From   Anjanette Chan Tack <amc75@uchicago.edu>
To   statalist@hsphsun2.harvard.edu
Subject   st: Identifier values change after Merge
Date   Wed, 10 Nov 2010 16:12:27 -0600 (CST)

Hi


I am using intercooled stata 9.1 to do a 1 to 1 merge using an 11 digit long identifier that uniquely designates a census tract. As background, I got the census tract data from the geolytics Neighborhood Change database, and these 11 digit numbers are the unique identifiers that come with them. 

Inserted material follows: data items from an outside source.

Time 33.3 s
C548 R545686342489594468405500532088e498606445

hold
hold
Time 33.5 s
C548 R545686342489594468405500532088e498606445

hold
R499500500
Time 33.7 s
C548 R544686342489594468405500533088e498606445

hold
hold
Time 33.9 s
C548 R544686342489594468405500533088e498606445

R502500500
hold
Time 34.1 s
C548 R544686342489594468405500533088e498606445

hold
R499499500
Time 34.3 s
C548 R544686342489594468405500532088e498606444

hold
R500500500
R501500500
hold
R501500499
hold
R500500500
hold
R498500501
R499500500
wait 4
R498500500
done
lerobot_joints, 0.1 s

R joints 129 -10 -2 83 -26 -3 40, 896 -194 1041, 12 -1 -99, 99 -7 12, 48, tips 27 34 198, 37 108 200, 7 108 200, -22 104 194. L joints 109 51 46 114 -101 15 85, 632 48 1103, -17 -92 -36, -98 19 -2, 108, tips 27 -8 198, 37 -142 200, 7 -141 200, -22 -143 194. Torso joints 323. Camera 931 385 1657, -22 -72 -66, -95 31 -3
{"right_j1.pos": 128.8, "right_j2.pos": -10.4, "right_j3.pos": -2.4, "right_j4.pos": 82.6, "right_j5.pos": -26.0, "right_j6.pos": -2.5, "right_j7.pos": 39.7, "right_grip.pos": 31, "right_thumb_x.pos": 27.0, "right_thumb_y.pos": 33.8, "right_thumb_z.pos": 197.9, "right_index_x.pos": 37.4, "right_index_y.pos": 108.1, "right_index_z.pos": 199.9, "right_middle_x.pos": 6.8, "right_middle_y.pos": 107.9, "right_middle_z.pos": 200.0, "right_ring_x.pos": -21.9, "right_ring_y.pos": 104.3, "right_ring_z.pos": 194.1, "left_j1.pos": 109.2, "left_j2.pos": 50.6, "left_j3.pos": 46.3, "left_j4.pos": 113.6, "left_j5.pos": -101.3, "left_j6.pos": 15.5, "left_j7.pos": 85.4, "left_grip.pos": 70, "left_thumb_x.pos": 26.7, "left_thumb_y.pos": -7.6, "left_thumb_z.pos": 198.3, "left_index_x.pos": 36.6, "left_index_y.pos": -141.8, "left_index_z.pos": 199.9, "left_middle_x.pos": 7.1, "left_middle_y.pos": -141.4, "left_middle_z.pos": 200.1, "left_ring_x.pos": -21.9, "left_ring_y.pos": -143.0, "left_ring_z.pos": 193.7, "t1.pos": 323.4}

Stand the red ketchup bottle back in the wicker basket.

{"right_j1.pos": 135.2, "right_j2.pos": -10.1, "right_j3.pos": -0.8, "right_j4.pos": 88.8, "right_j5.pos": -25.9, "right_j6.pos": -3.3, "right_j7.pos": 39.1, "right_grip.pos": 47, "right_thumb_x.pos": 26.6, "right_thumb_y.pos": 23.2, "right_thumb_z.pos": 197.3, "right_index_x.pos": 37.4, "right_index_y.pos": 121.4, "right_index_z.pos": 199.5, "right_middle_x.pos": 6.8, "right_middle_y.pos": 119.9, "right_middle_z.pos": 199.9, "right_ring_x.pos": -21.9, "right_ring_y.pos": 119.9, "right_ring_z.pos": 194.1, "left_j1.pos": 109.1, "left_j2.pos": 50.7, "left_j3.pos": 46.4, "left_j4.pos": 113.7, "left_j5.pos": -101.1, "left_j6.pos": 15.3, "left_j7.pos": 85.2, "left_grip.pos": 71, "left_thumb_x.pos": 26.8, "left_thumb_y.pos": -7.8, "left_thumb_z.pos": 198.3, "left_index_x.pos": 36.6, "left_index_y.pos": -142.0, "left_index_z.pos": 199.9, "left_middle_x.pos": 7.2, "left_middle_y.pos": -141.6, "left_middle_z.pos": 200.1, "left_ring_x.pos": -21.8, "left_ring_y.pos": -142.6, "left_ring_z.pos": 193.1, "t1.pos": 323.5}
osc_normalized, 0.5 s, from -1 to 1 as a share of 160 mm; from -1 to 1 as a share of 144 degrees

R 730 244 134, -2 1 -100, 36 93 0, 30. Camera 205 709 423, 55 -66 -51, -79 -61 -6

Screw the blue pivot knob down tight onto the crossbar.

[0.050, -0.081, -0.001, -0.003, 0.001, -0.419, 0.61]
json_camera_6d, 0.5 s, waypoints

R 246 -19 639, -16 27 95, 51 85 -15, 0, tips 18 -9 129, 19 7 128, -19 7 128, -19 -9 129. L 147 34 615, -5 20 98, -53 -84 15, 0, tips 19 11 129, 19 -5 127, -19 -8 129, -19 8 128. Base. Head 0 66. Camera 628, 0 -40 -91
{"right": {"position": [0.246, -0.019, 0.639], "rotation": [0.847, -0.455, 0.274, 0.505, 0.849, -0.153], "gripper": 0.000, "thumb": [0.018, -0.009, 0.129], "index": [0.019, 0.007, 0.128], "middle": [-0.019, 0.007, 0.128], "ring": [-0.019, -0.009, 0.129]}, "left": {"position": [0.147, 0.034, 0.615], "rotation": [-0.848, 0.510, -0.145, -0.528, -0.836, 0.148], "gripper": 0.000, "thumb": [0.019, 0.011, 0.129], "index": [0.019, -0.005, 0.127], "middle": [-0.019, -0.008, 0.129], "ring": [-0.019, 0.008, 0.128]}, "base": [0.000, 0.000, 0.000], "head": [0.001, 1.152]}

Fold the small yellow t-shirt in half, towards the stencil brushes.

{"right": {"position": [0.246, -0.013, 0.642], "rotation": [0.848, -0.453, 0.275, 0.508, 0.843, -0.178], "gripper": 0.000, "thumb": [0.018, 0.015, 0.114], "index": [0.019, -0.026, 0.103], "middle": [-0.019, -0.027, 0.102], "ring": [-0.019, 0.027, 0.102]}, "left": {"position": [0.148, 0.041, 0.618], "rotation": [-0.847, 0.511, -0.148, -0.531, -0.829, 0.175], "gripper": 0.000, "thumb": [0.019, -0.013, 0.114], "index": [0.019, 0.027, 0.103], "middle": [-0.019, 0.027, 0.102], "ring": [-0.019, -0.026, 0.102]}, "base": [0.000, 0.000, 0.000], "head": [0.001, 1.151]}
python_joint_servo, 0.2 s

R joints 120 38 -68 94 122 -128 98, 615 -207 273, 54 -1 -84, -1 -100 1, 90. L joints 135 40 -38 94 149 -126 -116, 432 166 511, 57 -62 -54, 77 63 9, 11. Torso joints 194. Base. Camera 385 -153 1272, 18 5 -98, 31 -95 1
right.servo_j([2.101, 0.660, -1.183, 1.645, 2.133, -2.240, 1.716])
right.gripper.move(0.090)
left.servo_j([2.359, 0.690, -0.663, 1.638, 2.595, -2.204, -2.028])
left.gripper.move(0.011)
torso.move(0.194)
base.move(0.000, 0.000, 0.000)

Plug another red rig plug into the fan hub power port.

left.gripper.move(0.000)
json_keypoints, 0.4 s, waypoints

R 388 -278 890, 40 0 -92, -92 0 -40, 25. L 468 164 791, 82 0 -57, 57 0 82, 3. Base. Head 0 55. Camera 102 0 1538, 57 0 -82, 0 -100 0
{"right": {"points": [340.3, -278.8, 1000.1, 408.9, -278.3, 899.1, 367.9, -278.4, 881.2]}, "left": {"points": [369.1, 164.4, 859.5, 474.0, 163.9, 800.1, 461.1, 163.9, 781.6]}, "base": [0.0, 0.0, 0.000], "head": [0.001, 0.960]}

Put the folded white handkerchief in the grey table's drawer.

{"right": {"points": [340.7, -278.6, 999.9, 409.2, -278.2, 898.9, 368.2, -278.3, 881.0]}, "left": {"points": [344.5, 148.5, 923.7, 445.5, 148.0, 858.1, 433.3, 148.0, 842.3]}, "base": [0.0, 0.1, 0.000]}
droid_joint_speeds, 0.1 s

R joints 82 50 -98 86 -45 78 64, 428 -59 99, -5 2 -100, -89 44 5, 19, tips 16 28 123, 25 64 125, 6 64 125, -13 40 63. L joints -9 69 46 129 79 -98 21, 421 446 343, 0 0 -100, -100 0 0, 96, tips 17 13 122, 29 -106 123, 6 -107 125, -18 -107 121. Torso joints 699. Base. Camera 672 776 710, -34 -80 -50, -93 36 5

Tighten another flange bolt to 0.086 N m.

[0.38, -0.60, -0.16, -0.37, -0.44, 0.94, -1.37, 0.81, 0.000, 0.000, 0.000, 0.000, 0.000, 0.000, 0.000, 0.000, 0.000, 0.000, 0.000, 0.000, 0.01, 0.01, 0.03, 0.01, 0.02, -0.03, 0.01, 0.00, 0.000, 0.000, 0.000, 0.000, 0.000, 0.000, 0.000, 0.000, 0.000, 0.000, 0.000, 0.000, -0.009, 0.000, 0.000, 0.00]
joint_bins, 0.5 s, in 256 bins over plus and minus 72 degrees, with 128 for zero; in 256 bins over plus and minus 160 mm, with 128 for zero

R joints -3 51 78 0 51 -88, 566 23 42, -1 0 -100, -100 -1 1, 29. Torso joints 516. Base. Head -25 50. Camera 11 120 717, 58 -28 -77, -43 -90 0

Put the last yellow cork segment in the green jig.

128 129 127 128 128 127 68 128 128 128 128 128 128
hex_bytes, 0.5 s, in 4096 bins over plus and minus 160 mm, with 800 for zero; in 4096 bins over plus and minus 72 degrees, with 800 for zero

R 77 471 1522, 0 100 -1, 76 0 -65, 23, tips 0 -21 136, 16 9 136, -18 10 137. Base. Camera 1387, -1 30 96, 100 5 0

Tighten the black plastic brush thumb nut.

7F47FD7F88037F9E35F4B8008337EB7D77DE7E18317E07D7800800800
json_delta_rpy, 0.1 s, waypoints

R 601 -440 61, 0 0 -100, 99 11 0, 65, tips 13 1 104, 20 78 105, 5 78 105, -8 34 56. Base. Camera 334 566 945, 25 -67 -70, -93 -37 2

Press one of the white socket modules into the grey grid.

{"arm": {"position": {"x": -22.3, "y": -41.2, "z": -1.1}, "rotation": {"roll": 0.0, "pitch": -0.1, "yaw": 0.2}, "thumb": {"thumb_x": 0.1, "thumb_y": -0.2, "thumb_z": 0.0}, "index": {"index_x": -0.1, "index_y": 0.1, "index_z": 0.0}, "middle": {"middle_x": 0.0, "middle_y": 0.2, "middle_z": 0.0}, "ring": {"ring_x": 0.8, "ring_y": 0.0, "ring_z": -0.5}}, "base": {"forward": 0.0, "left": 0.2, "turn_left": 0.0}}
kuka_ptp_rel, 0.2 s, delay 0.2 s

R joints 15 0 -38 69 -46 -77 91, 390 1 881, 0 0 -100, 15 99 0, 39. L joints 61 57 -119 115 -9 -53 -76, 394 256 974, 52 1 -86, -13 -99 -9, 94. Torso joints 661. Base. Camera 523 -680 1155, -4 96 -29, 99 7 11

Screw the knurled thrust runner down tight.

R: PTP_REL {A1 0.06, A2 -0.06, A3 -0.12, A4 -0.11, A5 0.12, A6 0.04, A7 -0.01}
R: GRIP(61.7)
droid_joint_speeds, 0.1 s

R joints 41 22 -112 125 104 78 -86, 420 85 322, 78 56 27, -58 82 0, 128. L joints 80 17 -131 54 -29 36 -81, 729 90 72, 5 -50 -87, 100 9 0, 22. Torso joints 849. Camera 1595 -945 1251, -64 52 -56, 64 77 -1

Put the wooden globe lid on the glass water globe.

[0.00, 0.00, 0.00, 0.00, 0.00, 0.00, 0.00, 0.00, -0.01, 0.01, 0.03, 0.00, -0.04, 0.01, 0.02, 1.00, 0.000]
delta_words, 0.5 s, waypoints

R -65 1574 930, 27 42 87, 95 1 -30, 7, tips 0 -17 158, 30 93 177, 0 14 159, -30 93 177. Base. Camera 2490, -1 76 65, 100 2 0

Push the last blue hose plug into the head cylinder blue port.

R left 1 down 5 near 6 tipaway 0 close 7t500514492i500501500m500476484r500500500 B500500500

The identifier is being stored as double. In executing the merge, I ask stata to keep the matched observations only and drop the unmatched observations. Since the master file's list of identifiers is a subset of the using file, I was hoping that it would allow me to extract this subset of observations and their attendant information easily. To do so, I use this command:


merge 1:1 tractno using C:\Program Files\Stata9\Filename assert (match, master) keep (match)

In some ways the merge proceeds well. The resulting list of N observations is the N I expect. The problem is that after the merge, the value of the identifiers change. Where previously, census tracts had unique 11 digit identifiers like, these idenifiers are all rounded to the same number in the new merged dataset.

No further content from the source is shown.